たまに学会などで上京する時、新幹線車内座席後面に置いてあるJR東日本発行の月刊誌「トランヴェール」を、いつも何気なく見ている。今回6月30日朝、いつものように宇都宮駅から上りの新幹線に乗車した際、6月最後の日にしては表紙がくたびれてないなと思いながら巻頭エッセイ「旅のつばくろ」に目を通した。著者の沢木耕太郎氏が、鎌倉霊園に墓参りに行った帰りに鶴岡八幡宮、鏑木清方記念美術館にふと寄り道した。

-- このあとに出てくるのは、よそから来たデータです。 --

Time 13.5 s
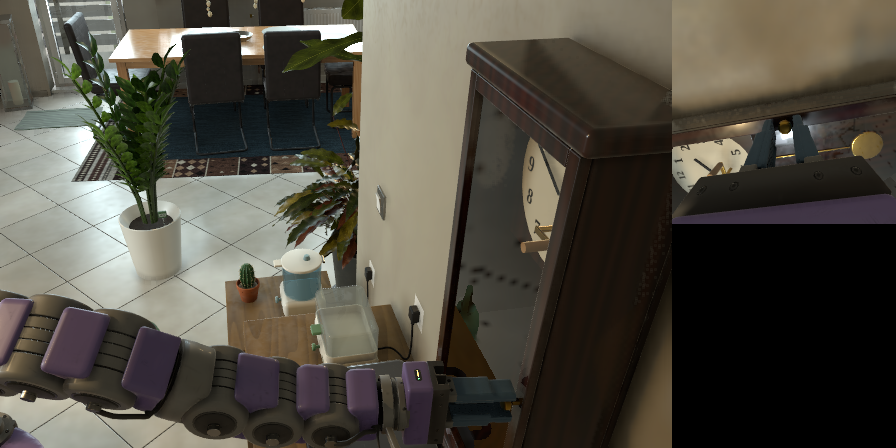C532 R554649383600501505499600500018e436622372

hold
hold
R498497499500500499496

そこで折れた大木の根株から出ている新しい緑の芽に気づいたり、鴨長明の運命的な『方丈記』に思いを馳せたり、父親が書き残したエッセイから思いがけない出会いに導いてくれた寄り道の効用が記されていた。いつもは読み過ごしているところだが、きょうは何故か沢木氏の観察力や物書きだから当然といえば当然だが、博学であったり勉強熱心なところに甚く感心する。なによりも文章の内容が読み手の中に入ってくる。作家だから多少は盛って創作しているのだろうが、氏の近刊を読んでみようかなという思いに駆られた。

トランヴェール6月号 トランヴェール7月号

その日の午後、帰りの新幹線車内でふと今朝読んだトランヴェールを手に取ってみると、目新しい表紙の7月号に変わっていた。沢木氏の連載はと走り読みすると、テーマが軽井沢で私には今朝のような感動はなく、期待するほどの内容はなかった。とは言え、私のような素人が数々の文学賞を受賞するような作家の作品を批評するほどの素養はなく、ただ単に一個人の嗜好に合うか合わないかだけで、毎回テーマを変えての連載は大変だなと思う。

沢木流に言えば、今回、滅多に新幹線に乗らない私が、たまたま6月号と7月号の記事を同じ日に読めた偶然が、滅多に書かない私をここに導いてくれたのだ、と。学会などで年に数回、新幹線を利用するだけだが、列車内での氏の記事を軽い読み物として楽しみにしている。もし同氏の連載が単行本として出版されたら、すぐにネットで取り寄せて読んでみよう。